GSK: Shingrix-Impfstoff in den USA gegen Gürtelrose bei Erwachsenen ab 50 zugelassen

Die US-Arzneimittelbehörde FDA hat den Impfstoff Shingrix von GlaxoSmithKline plc (GSK) zur Vorbeugung von Gürtelrose (Herpes Zoster) bei Erwachsenen ab 50 Jahren zugelassen. Dies ist ein wichtiger Fortschritt bei der Bekämpfung einer Erkrankung, die etwa jeden Dritten im Laufe seines Lebens betrifft.

Die Zulassung von Shingrix stützt sich auf umfangreiche klinische Studien der Phase III mit über 38.000 Teilnehmern. Eine zusammengefasste Analyse dieser Studien ergab eine Wirksamkeit von über 90 Prozent bei der Verhinderung von Gürtelrose in allen Altersgruppen.
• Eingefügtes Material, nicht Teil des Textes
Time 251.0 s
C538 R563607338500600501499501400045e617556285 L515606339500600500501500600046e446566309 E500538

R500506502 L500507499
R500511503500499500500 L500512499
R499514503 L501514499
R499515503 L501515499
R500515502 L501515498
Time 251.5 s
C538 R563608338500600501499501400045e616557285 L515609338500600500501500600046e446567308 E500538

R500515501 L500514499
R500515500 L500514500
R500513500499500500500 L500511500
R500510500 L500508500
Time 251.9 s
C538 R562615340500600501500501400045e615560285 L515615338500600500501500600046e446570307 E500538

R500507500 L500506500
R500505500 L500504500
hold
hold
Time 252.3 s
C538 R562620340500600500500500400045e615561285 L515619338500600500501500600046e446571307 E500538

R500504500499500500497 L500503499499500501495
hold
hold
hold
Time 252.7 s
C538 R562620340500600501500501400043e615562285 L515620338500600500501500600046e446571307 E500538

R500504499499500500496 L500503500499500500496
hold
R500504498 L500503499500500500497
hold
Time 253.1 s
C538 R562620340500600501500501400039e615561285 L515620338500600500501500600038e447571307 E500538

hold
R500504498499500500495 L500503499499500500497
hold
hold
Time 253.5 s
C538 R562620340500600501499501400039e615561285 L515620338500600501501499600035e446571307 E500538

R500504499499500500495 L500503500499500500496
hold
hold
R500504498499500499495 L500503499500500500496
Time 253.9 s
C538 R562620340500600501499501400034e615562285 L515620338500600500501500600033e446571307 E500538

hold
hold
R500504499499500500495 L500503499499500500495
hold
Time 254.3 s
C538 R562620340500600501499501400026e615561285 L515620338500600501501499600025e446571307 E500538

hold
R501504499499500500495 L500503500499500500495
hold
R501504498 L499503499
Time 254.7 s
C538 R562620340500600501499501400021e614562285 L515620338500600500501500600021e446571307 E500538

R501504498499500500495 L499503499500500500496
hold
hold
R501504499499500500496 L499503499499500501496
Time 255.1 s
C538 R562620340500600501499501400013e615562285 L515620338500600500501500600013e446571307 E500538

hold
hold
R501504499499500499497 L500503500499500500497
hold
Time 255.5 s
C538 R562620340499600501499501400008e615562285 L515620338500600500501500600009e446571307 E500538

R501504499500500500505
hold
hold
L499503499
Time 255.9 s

Die Wirksamkeit hielt über einen Nachbeobachtungszeitraum von vier Jahren an, und der Impfstoff reduzierte auch das Auftreten von postherpetischer Neuralgie (PHN), der häufigsten Komplikation von Gürtelrose.

Shingrix ist ein nicht-lebender Totimpfstoff, der intramuskulär in zwei Dosen verabreicht wird. Er wurde entwickelt, um dem altersbedingten Rückgang der Immunität entgegenzuwirken, der das Risiko einer Reaktivierung des Varizella-Zoster-Virus erhöht. In den Vereinigten Staaten treten jährlich schätzungsweise eine Million Fälle von Gürtelrose auf, wobei das Risiko mit dem Alter erheblich steigt.

Nach der Zulassung durch die FDA wird erwartet, dass das Advisory Committee on Immunization Practices (ACIP) der US-amerikanischen Centers for Disease Control and Prevention (CDC) über eine Empfehlung für die Anwendung abstimmt. Shingrix wurde bereits in Kanada zugelassen, und Zulassungsanträge für die Europäische Union, Australien und Japan sind in Bearbeitung.